SNAPSHOT TOO OLD does not require a cursor to be open across commits although this is often part of the problem. It only requires you to run out of undo space (although this can't happen without transactions changing data). The basic issue with SNAPSHOT TOO OLD is that you have a long running query that needs to recreate old versions of rows. By far the most common reason why a query needs to read old versions of rows is because someone is modifying the data that the query needs to read while the query is running.

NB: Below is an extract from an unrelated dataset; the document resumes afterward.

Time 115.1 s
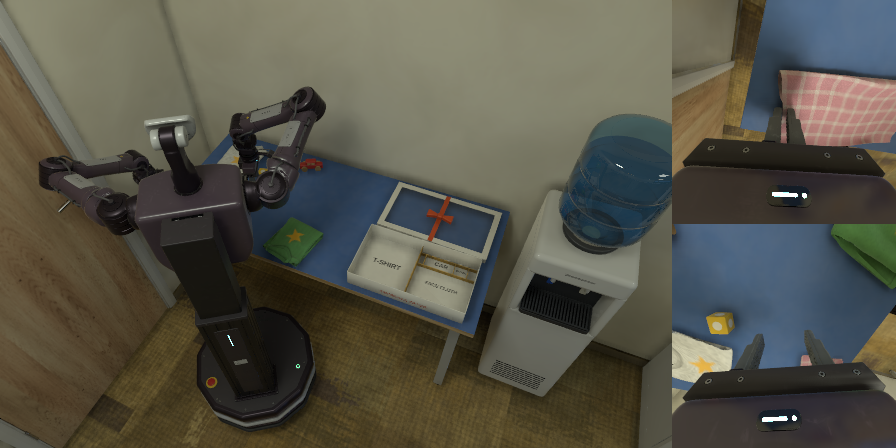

The first and best way to fix this problem is to get rid of the need for a long running query to read old versions of the data.

Quote:
Patient: Doctor! Doctor! it hurts when I do this!
Doctor: So don't do that.


This is normally done in one of the following ways:

1. tune the query so that it gets done way faster.
2. modify the query so that you can tune the query so that it gets done way faster.
3. move the job that is modifying the data so that data is not being modified while the query is running.
4. move the query so that you are not reading the data while it is being modified.
5. modify the update job so that it updates way less data (you may have a poor update process).
6. add more undo.


Notice the ADD MORE UNDO is the last place you should go. This is typically just delaying the inevitable that comes with bad design. If you choose to add more undo because you are in a hurry for whatever reason (sometimes being in a hurry is legit), then the question becomes... how much should we add? I always tell people that if you are not going to do 1-5 first then double the amount of undo. If that does not work, keep doubling until it does work or until you feel you are adding so much undo that it looks stupid, at which point go back and do one or more of 1-5.